Draft:Joby Warrick

Joby Warrick (English: Joby Warrick) is an American journalist and author[1].
Personal life
He was born on August 4, 1960, in the Goldsboro area of North Carolina[2] and currently lives in Washington, D.C. He has two children and lives with his wife Marian Jordan Warrick.
Journalism
Warrick has worked for The Washington Post since 1996. Warrick mainly writes on topics such as Middle East, national security, and diplomacy. He has won the Pulitzer Prize twice, one of which was in 1996 for a series of articles that he wrote with Melanie Sill and Pat Stith about "the destructive effects of waste disposal systems in growing industries of North Carolina on human health and the environment" and published in The Washington Post[3].
Relation with Iran
Warrick's February 2013 report regarding Iran's attempt to produce ceramic ring magnets and the report's claim about the use of these magnets for nuclear fuel enrichment has been criticized by scientists[4].
Works
- Book The Triple Agent
- Book Black Flags[5].
Book Black Flags
The book "Black Flags" is a book about the "Islamic State" and its leader Abu Bakr al-Baghdadi[6]. He won the Pulitzer Prize for the second time in 2016 for this book, namely Black Flags: The Rise of ISIS[7]. He wrote his book with information he was able to collect through relations with the CIA and the United States Army. This book is a narrative nonfiction that reveals corners of crimes against humanity by ISIS. Warrick believes the creation of the ISIS group was due to two major reasons, one of which was the mistake of the Jordan government in pardoning "Abu Musab al-Zarqawi" among political prisoners released in 1999 from the prisons of this country. "Al-Zarqawi" joined Al-Qaeda Afghanistan some time after his release. In the following, part of the book is presented: The man who had become the head of the intelligence section in northern Iraq in the summer of 2002, had rarely heard anything about a terrorist named "Abu Musab al-Zarqawi". But within a few weeks, "Charles (Sam) Faddis" had learned the location of the Jordanians. There could not be a better opportunity to pursue Zarqawi.

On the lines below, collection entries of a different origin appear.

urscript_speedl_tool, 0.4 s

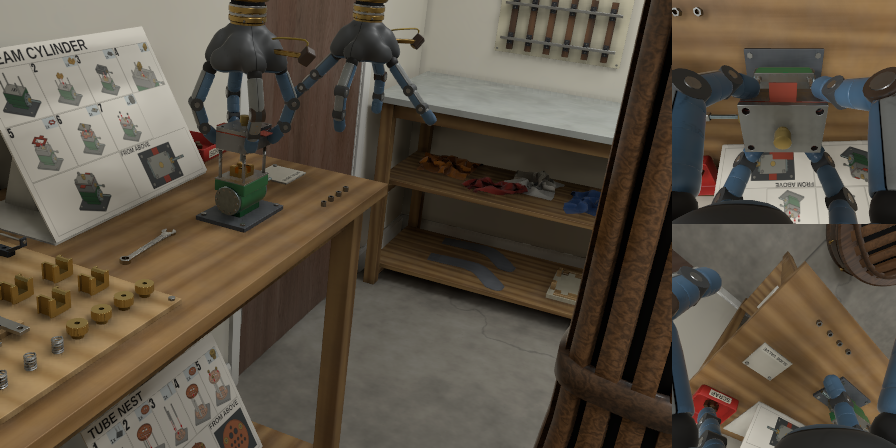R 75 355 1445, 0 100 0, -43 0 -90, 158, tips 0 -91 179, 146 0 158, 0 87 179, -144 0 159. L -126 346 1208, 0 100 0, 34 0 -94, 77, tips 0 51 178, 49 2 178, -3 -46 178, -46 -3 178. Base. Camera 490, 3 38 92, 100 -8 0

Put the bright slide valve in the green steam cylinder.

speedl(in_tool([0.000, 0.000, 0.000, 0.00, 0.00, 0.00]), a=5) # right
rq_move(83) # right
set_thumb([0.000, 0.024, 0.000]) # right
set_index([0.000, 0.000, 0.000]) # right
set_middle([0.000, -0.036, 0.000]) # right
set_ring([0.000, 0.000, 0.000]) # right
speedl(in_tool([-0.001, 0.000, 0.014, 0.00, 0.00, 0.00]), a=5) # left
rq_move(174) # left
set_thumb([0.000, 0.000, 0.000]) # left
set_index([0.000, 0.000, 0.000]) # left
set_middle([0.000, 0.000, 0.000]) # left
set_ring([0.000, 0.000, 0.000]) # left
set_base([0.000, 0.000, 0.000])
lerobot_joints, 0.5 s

"Faddis", with a height of 182 centimeters, was the son of a naval officer residing on a hillside in the southwest of "Pennsylvania", who had come with a group of CIA operatives to gather information about Iraqi military units such as "Ansar al-Islam" who lived on the Iranian border and had extensive links with Al-Qaeda. Previously, this 47-year-old lawyer had worked hard to carry out such a task. Faddis was eager to find a way to enter the war after the September 11 attacks. Benefiting from a background in counter-terrorism, Middle East experience, and exercising power in Turkey, had made him particularly suitable for leading the mission in Iraq. Now he and his group, living in safe houses, had surveilled the Ansar al-Islam headquarters and Zarqawi's house and several other jihadists. Sometimes, agents wearing Kurdish clothes would get so close to their headquarters that they could see the border guards with long beards. The goal was their complete destruction...[8].